Theory

This page describes the mathematical foundations of the Optima solver. The algorithm closely follows the C++ Optima library by Allan Leal (github.com/reaktoro/optima) and the reference by Leal et al. (2014).

Problem statement

We seek the equilibrium composition $n \in \mathbb{R}^{n_s}$ minimising the Gibbs free energy subject to element-mass conservation:

\[\min_{n \in \mathbb{R}^{n_s}}\ f(n, p) \qquad \text{subject to} \quad A n = b, \quad n \geq \ell\]

SymbolMeaning
$n_i$mole amount of species $i$
$f(n,p)$Gibbs free energy (objective)
$A \in \mathbb{R}^{m \times n_s}$stoichiometric (conservation) matrix
$b \in \mathbb{R}^m$element abundance vector
$\ell \in \mathbb{R}^{n_s}$lower bounds (positivity floor $\varepsilon \approx 10^{-16}$)
$p$parameter tuple $(T, P, \mu^0, \ldots)$

For an ideal/dilute aqueous solution the gradient and Hessian diagonal are:

\[\frac{\partial f}{\partial n_i} = \frac{\mu_i^0}{RT} + \ln n_i + 1, \qquad \frac{\partial^2 f}{\partial n_i^2} = \frac{1}{n_i}.\]

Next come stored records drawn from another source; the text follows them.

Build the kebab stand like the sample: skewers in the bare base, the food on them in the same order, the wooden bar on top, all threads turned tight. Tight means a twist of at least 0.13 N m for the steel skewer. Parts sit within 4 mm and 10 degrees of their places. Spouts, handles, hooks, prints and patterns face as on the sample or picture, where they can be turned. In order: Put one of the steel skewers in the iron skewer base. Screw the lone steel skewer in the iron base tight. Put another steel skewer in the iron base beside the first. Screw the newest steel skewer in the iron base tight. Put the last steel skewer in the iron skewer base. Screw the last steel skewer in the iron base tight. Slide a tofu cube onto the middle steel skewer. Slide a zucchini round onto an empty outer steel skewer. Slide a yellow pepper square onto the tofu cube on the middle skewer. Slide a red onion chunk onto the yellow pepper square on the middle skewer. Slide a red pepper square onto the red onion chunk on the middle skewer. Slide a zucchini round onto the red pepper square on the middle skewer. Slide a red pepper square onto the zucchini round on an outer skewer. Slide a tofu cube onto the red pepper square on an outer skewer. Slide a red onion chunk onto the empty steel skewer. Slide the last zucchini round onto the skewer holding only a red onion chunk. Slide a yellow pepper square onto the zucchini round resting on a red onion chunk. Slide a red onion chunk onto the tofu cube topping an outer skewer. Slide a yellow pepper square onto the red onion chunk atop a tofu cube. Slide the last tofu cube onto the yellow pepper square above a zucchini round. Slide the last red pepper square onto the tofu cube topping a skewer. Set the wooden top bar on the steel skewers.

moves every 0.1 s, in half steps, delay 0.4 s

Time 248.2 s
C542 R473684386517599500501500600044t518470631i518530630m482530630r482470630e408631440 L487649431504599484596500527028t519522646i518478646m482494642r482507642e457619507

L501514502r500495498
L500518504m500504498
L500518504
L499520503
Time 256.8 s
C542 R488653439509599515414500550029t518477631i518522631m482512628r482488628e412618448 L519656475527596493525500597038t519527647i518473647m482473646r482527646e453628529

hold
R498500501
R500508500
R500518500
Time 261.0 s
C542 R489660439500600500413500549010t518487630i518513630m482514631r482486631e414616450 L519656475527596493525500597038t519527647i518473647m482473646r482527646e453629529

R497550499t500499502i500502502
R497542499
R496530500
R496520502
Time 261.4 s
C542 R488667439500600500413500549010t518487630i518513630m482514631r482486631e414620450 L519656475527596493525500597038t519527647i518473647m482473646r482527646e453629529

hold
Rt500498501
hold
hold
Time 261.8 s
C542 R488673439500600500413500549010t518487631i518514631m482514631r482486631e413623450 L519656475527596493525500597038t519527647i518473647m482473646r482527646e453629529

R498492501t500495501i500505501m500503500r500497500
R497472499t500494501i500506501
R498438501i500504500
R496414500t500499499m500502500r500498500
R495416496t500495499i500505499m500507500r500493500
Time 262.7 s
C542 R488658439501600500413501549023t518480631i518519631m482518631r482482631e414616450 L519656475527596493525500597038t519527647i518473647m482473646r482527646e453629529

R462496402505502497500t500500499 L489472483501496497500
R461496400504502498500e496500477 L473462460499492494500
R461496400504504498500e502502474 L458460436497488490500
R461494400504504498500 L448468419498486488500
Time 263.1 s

Log-barrier interior-point method

Barrier augmentation

To enforce $n \geq \ell$ strictly without explicit inequality constraints, a logarithmic barrier term is added to the objective:

\[\min_{n}\ \phi_\mu(n) := f(n) - \mu \sum_{i=1}^{n_s} \ln(n_i - \ell_i) \qquad \text{s.t.} \quad A n = b.\]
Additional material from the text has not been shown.